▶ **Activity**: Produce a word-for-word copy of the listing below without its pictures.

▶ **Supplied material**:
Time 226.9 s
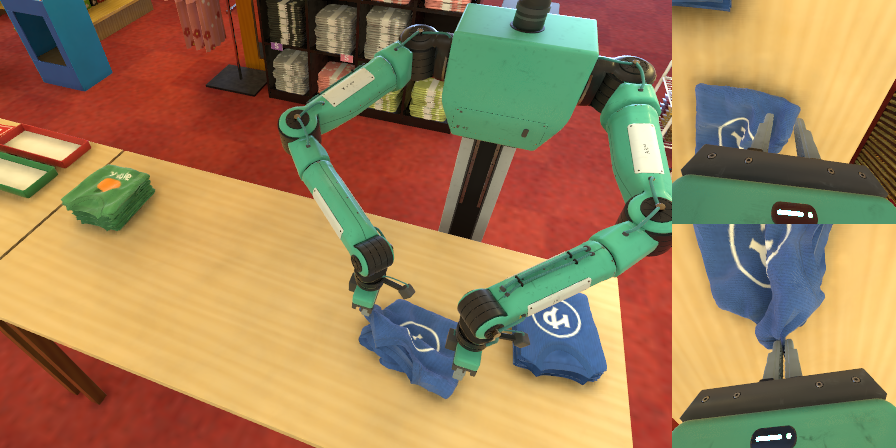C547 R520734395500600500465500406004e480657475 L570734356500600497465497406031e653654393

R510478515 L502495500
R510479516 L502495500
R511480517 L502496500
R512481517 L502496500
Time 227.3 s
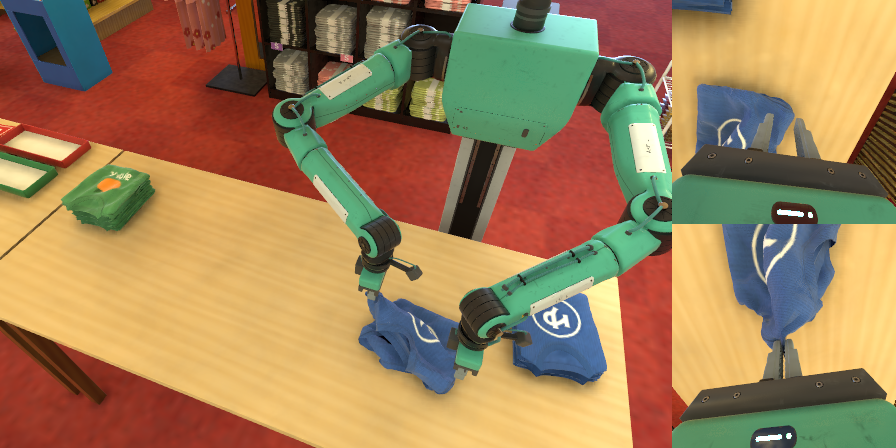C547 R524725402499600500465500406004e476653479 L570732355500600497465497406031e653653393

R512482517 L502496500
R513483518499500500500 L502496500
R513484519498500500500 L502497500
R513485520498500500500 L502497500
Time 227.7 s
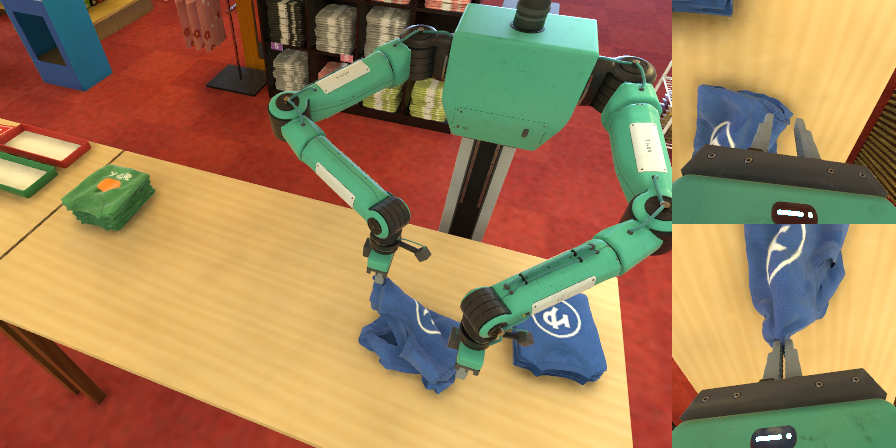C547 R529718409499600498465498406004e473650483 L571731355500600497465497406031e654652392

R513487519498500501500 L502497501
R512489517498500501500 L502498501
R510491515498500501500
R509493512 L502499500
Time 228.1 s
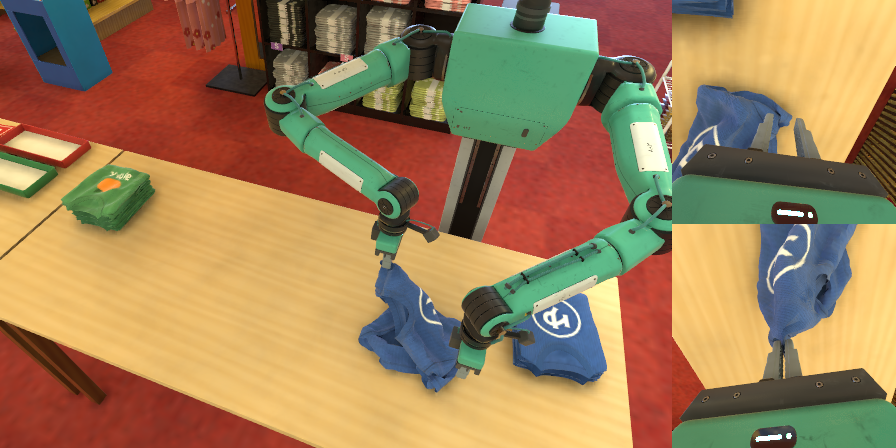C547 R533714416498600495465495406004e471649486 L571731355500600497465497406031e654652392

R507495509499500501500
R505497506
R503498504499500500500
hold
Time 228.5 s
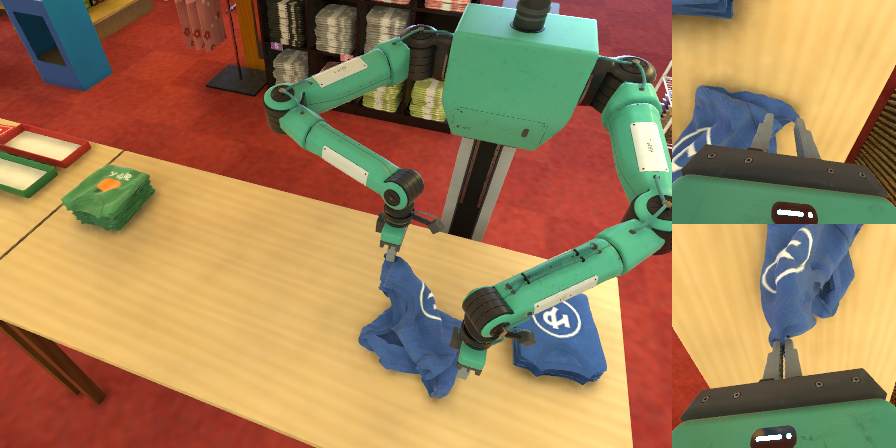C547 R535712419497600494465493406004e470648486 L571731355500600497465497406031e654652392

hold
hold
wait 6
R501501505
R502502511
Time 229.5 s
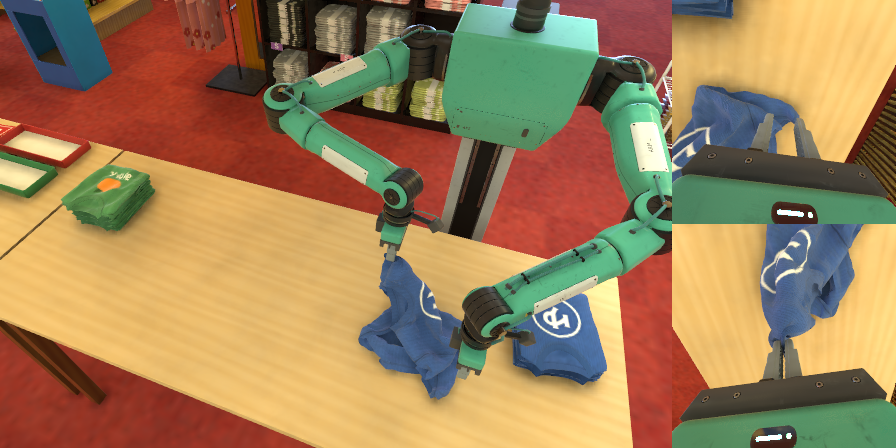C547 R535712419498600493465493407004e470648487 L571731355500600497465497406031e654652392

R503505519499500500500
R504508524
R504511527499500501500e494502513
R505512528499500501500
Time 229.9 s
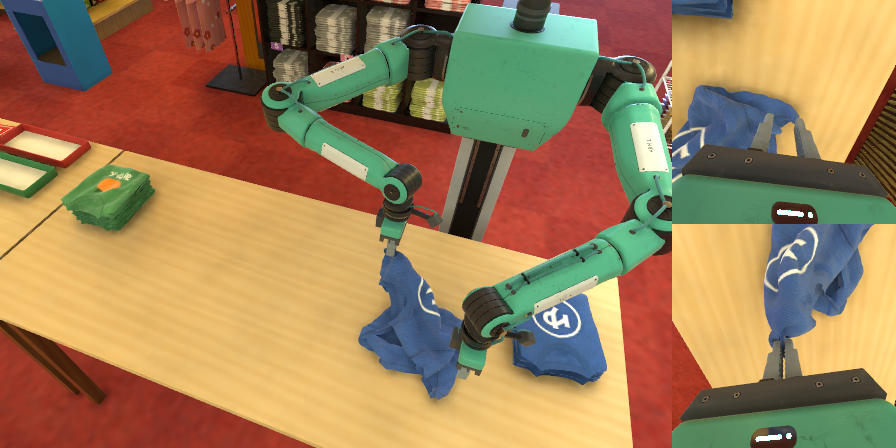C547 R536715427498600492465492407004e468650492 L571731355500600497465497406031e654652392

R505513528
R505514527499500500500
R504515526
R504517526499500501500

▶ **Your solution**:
Time 226.9 s
C547 R520734395500600500465500406004e480657475 L570734356500600497465497406031e653654393

R510478515 L502495500
R510479516 L502495500
R511480517 L502496500
R512481517 L502496500
Time 227.3 s
C547 R524725402499600500465500406004e476653479 L570732355500600497465497406031e653653393

R512482517 L502496500
R513483518499500500500 L502496500
R513484519498500500500 L502497500
R513485520498500500500 L502497500
Time 227.7 s
C547 R529718409499600498465498406004e473650483 L571731355500600497465497406031e654652392

R513487519498500501500 L502497501
R512489517498500501500 L502498501
R510491515498500501500
R509493512 L502499500
Time 228.1 s
C547 R533714416498600495465495406004e471649486 L571731355500600497465497406031e654652392

R507495509499500501500
R505497506
R503498504499500500500
hold
Time 228.5 s
C547 R535712419497600494465493406004e470648486 L571731355500600497465497406031e654652392

hold
hold
wait 6
R501501505
R502502511
Time 229.5 s
C547 R535712419498600493465493407004e470648487 L571731355500600497465497406031e654652392

R503505519499500500500
R504508524
R504511527499500501500e494502513
R505512528499500501500
Time 229.9 s
C547 R536715427498600492465492407004e468650492 L571731355500600497465497406031e654652392

R505513528
R505514527499500500500
R504515526
R504517526499500501500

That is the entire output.